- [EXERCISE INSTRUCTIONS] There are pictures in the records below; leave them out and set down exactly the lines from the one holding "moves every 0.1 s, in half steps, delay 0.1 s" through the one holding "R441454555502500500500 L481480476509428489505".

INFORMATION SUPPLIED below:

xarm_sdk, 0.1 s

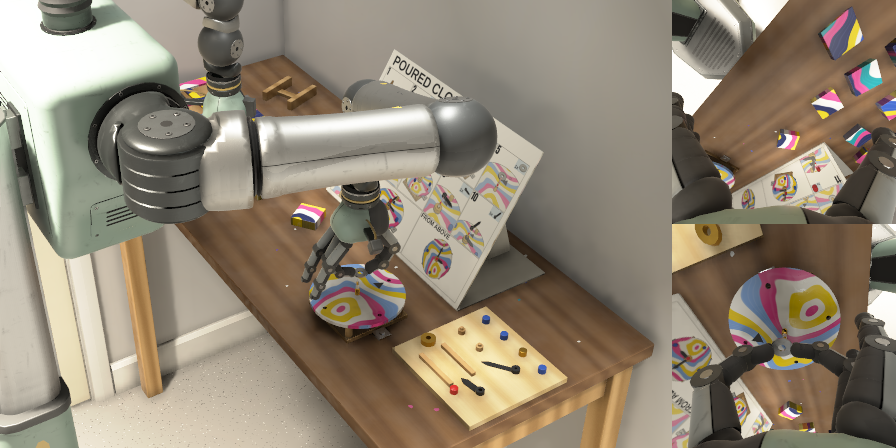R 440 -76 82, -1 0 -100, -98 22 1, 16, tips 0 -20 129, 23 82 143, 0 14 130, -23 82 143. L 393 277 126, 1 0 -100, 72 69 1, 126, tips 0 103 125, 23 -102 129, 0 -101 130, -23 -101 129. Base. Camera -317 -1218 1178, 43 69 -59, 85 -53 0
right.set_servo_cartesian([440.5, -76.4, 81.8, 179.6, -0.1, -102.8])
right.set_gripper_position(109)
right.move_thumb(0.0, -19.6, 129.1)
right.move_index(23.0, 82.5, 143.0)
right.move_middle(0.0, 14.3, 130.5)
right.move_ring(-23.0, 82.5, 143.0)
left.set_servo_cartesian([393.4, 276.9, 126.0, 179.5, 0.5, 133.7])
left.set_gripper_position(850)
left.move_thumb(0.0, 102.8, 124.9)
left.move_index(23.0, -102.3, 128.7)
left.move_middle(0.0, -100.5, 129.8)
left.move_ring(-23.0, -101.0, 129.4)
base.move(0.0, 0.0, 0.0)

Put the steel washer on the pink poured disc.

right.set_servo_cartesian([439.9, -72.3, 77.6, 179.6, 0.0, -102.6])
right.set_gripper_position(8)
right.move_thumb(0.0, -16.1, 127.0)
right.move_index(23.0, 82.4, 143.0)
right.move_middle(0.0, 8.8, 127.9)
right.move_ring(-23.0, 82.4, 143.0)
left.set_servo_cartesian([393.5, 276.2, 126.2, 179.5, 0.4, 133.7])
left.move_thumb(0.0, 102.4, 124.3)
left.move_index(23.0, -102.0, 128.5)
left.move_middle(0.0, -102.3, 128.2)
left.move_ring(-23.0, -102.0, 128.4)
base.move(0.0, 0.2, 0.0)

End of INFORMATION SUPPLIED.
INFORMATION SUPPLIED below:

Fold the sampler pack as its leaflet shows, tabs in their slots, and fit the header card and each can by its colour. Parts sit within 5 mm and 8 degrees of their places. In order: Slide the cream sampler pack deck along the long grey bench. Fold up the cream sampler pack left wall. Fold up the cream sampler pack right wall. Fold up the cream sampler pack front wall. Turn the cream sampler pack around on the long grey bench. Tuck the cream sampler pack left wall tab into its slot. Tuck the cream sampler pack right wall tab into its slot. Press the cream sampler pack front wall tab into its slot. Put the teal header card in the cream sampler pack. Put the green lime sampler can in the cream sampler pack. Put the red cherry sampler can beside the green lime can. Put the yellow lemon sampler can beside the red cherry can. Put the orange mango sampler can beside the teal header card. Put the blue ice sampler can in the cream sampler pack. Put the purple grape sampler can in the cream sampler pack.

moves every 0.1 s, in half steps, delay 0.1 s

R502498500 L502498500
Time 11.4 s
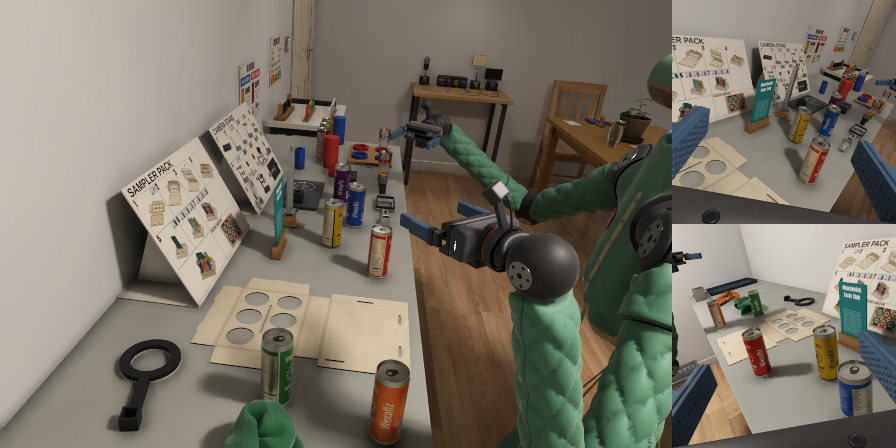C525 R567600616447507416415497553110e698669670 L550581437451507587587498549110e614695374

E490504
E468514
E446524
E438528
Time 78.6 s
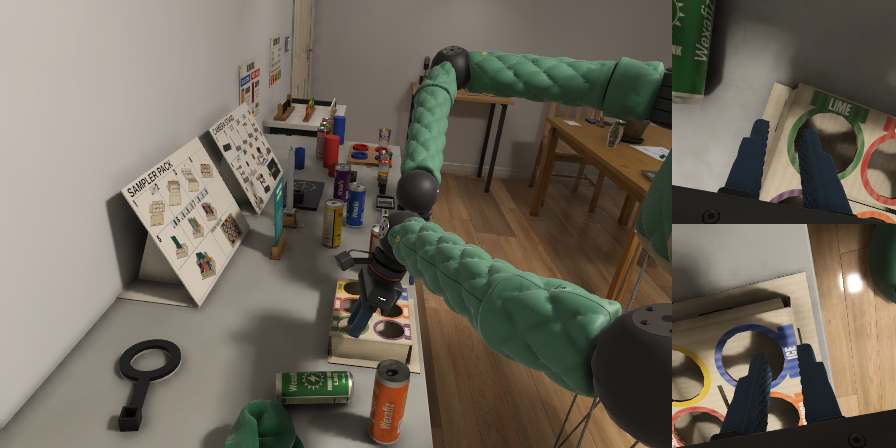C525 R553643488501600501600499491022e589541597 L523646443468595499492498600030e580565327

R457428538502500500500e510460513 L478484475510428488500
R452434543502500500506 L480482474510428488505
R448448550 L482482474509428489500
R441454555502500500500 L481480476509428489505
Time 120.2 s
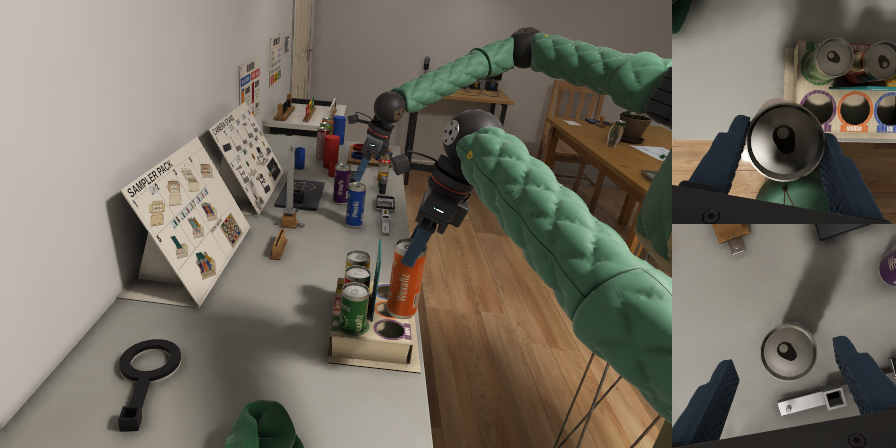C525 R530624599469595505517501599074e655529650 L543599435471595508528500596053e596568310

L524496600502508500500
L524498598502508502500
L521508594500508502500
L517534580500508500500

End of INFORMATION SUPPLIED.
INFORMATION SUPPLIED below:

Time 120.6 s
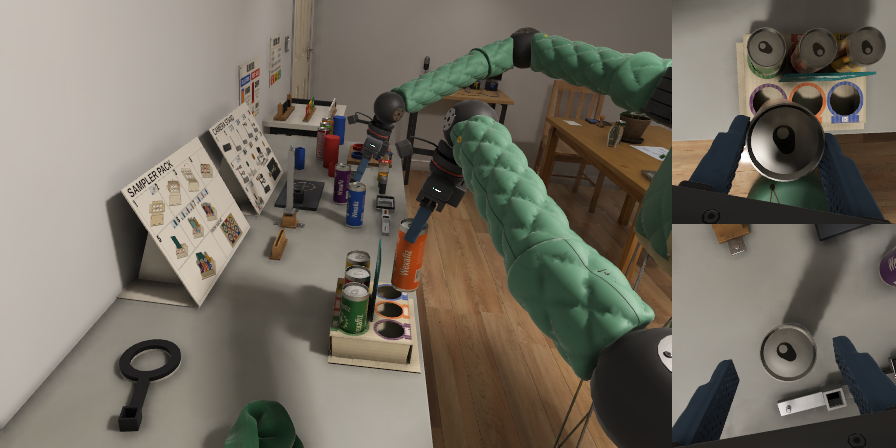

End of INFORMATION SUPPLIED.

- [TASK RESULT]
moves every 0.1 s, in half steps, delay 0.1 s

R502498500 L502498500
Time 11.4 s
C525 R567600616447507416415497553110e698669670 L550581437451507587587498549110e614695374

E490504
E468514
E446524
E438528
Time 78.6 s
C525 R553643488501600501600499491022e589541597 L523646443468595499492498600030e580565327

R457428538502500500500e510460513 L478484475510428488500
R452434543502500500506 L480482474510428488505
R448448550 L482482474509428489500
R441454555502500500500 L481480476509428489505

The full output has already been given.